I claim that as a general principle of software engineering, one should not call an application noncompliant just because:

  • it internally, as an implementation detail, stores data in a format different than the standard, or
  • is capable of returning the data in a nonstandard but useful format.

Rather, compliance of an application should be such conditions as:

  • it can read/import/intake files in the standard format (if the application reads such files);
  • it can write/export files in the standard format (if the application writes such files);
  • it does not produce nonstandard-format files it claims are standard; and
  • there are no compliant files which it cannot read, other than due to size limits.

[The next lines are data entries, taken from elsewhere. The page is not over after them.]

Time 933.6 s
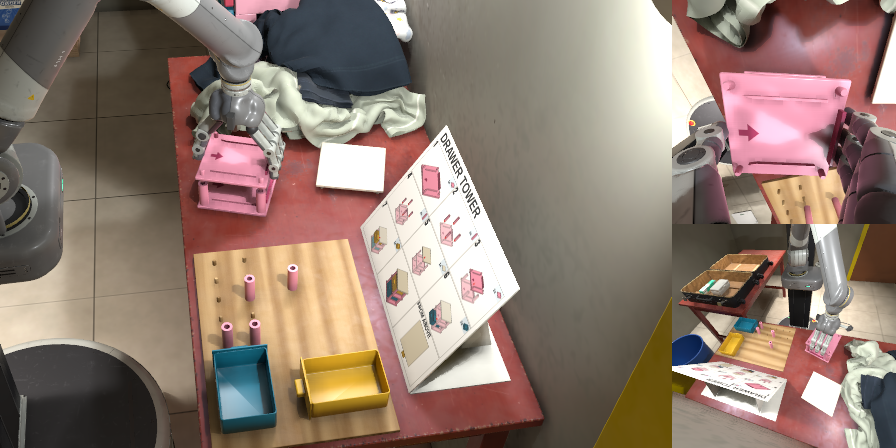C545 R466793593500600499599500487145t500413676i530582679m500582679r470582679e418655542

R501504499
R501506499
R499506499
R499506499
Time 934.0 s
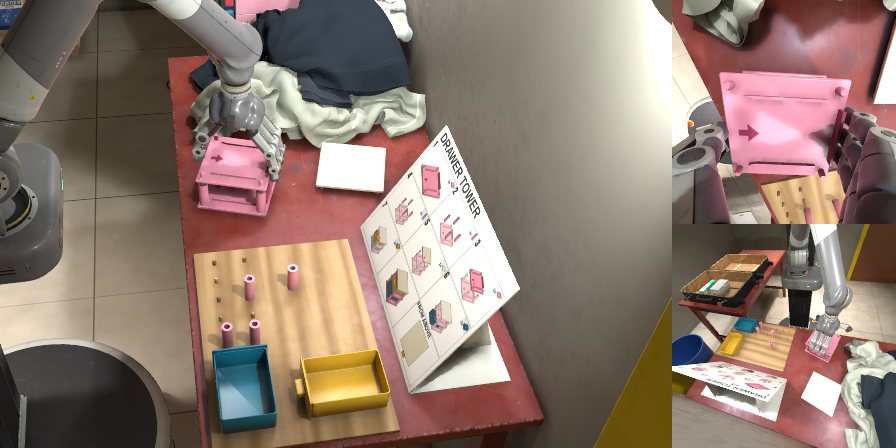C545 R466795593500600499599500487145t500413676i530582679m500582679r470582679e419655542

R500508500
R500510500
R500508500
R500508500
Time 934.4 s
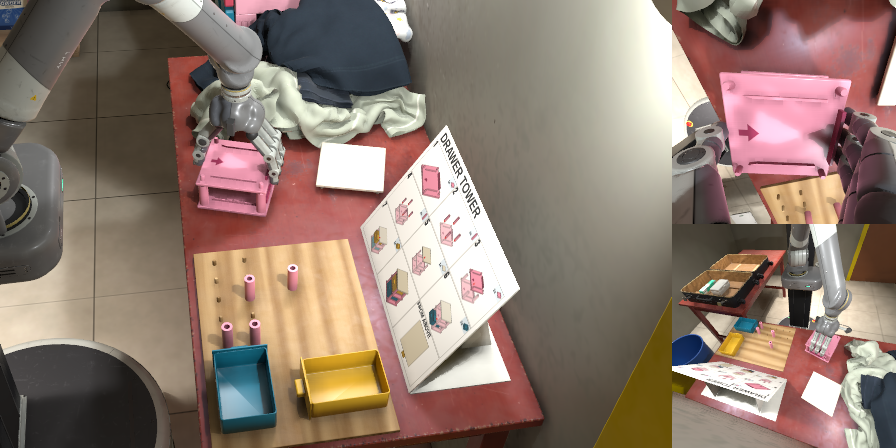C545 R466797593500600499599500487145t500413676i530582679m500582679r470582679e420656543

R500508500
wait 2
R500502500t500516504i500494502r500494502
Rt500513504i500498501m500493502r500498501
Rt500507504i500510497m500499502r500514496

kpreid avatar Sep 20 '17 16:09 kpreid

@bhilburn, did you get any more insight into what specifically makes it difficult with databases? I think the fact that we split metadata from data, break data into capture segments, and provide unique keys in the form of sample_start to find those capture segments makes it pretty straight forward to load into a database. For the record, I'm storing SigMF data in a relational db, though I don't give each capture its own row. Though I do store in a db for more efficient searching/filtering/seeking into data, I wouldn't want the actual sigmf format to be anything other than a flat file.

I'm honestly not sure what we could do to make SigMF easier to drop into a database, and as @kpreid said, there's nothing about the spec that stops or even discourages them from creating an application that does so.

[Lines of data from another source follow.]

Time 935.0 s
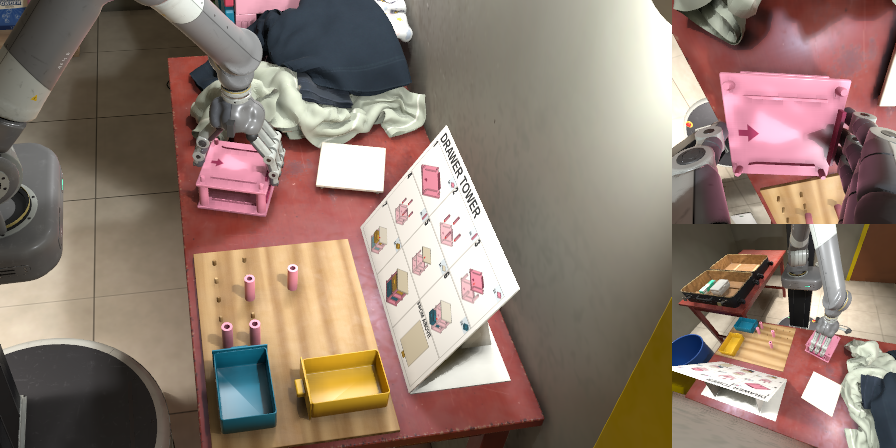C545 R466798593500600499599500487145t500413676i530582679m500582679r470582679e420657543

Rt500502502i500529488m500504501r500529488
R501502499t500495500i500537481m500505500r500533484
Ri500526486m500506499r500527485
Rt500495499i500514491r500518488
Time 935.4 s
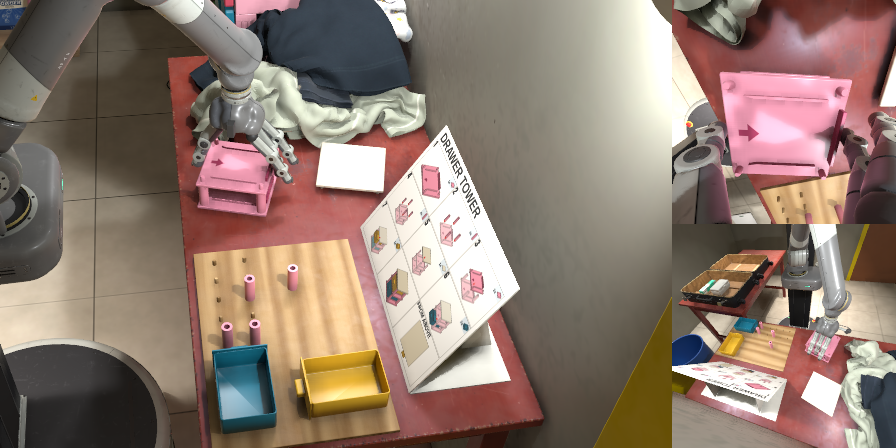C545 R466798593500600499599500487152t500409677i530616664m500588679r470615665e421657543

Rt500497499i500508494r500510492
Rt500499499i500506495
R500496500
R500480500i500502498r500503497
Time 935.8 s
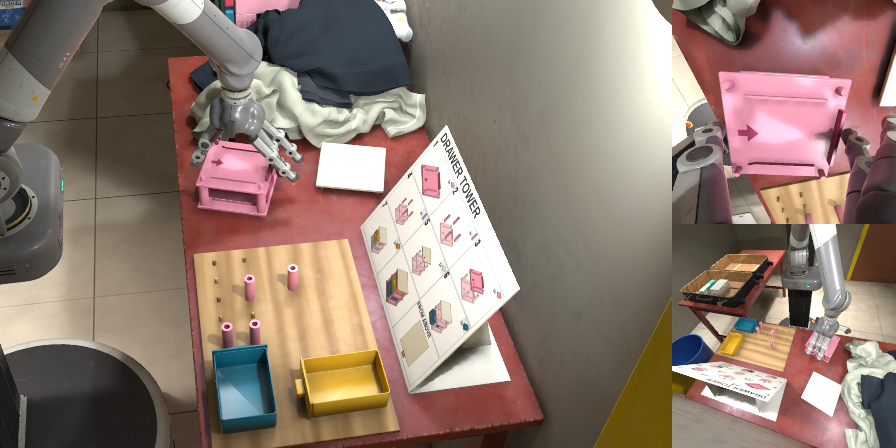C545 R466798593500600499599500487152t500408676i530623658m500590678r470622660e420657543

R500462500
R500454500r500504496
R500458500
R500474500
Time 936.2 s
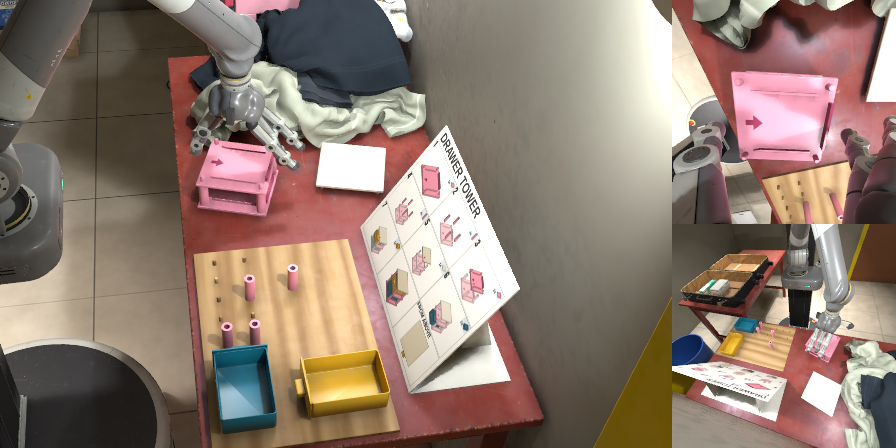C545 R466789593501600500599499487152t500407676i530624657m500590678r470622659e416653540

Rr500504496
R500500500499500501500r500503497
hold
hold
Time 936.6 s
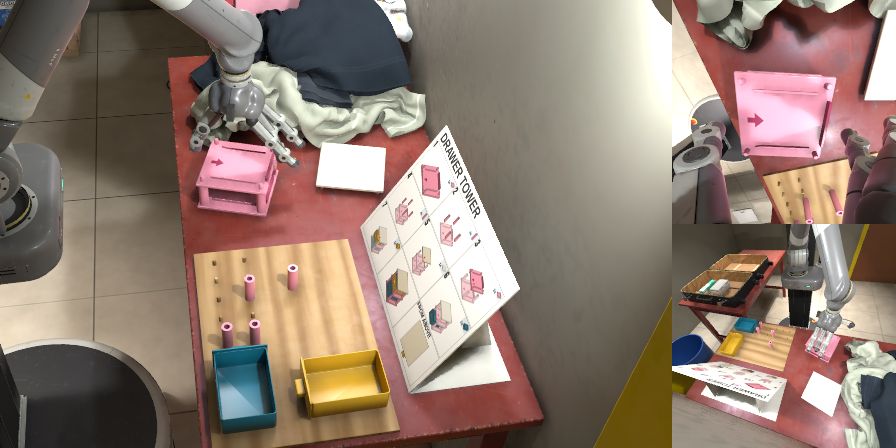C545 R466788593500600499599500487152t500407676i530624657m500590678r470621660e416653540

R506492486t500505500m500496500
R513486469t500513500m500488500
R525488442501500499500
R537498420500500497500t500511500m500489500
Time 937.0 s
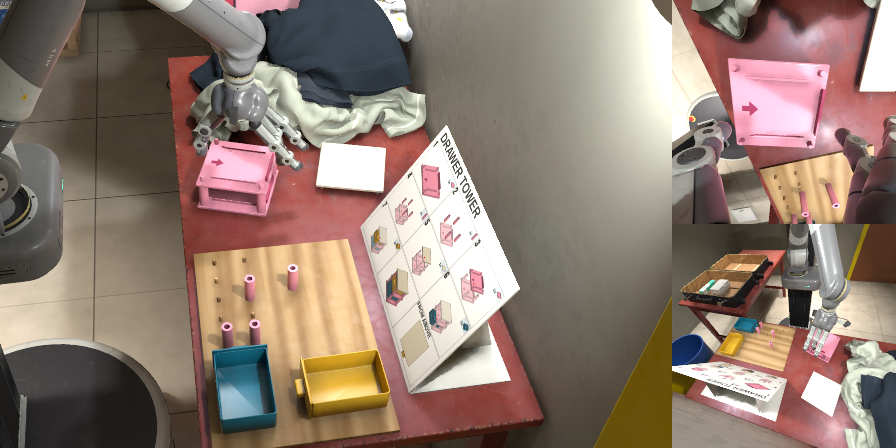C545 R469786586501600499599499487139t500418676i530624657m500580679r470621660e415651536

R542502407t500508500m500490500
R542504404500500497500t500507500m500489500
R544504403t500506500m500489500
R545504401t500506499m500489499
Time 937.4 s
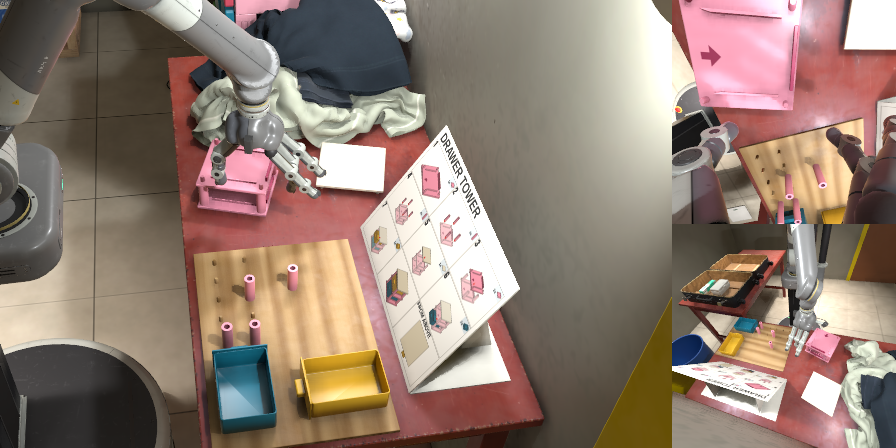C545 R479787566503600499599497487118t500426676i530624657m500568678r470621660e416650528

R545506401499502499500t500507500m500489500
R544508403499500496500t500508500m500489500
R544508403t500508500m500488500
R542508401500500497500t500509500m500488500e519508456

djanderson avatar Sep 20 '17 17:09 djanderson

The biggest proponent for this, actually, was @namccart. He was explaining that one of the reasons that he really likes VITA49 for this particular application is that it provides pre/easily 'chunkable' data.

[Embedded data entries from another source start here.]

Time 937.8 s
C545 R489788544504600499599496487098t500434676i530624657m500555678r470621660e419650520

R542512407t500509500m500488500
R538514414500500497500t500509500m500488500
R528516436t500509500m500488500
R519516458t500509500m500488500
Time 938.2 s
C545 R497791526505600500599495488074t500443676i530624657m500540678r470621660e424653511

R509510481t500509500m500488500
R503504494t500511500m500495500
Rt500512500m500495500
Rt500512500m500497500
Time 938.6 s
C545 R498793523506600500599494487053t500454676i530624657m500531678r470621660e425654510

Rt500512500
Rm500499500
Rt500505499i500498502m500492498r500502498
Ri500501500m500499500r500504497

So, based on my understanding from @namccart, for example, if you load a SigMF recording into a database and search over sample_start as a key, once you identified one you wanted you would then still have to load the entire dataset to index to the key. As you said, @djanderson, "[you] don't give each capture it's own row", which I think is what Nick's issue is?

Nick, can you comment?

bhilburn avatar Sep 20 '17 17:09 bhilburn

I'm also not convinced this is really a SigMF problem. I see how it makes writing SQL <-> SigMF converters a bit more complicated, but they also solve really, really different problems.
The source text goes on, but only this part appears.